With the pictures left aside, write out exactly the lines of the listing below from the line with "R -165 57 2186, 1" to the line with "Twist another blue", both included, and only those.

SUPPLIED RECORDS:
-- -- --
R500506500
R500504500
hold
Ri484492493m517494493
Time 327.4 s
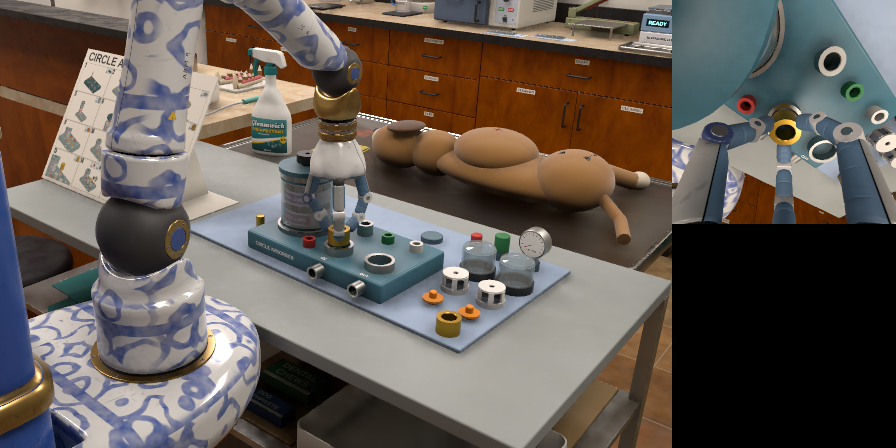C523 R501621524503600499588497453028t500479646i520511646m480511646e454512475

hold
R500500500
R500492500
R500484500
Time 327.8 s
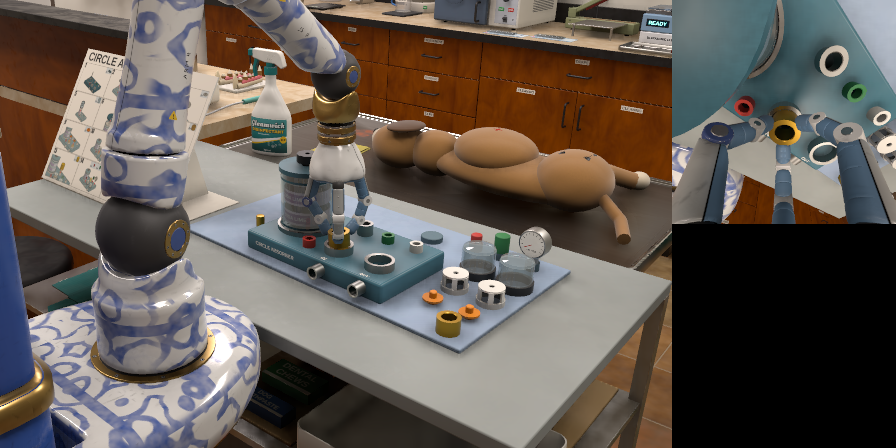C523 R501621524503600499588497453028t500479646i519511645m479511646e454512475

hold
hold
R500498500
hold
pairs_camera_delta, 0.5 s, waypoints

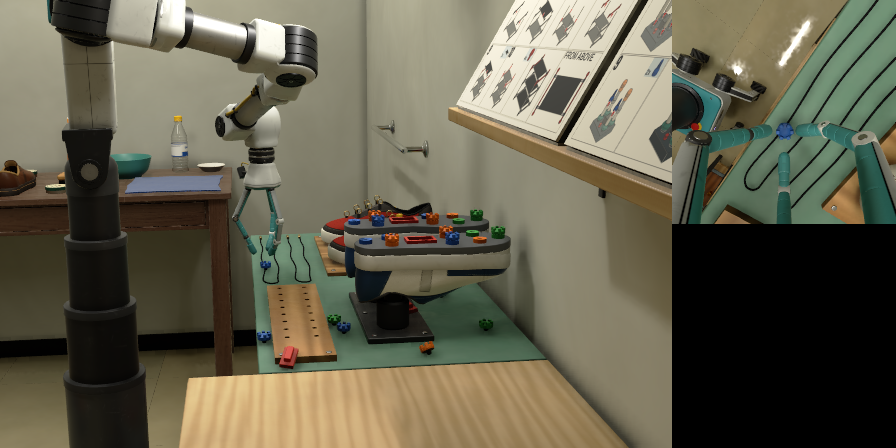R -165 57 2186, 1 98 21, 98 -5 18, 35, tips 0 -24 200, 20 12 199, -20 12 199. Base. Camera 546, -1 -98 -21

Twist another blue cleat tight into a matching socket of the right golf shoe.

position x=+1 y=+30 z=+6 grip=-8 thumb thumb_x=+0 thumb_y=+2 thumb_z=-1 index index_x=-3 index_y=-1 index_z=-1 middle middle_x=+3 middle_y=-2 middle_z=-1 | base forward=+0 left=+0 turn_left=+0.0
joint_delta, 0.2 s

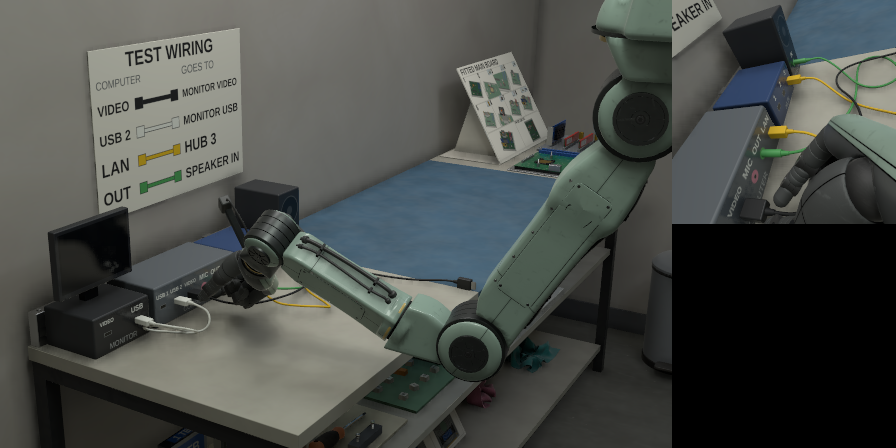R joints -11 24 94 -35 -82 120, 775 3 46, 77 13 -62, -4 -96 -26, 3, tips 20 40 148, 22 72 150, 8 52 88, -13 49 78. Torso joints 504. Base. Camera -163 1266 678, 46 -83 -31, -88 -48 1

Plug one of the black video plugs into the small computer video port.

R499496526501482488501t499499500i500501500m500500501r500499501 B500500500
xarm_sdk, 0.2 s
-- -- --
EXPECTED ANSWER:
R -165 57 2186, 1 98 21, 98 -5 18, 35, tips 0 -24 200, 20 12 199, -20 12 199. Base. Camera 546, -1 -98 -21

Twist another blue cleat tight into a matching socket of the right golf shoe.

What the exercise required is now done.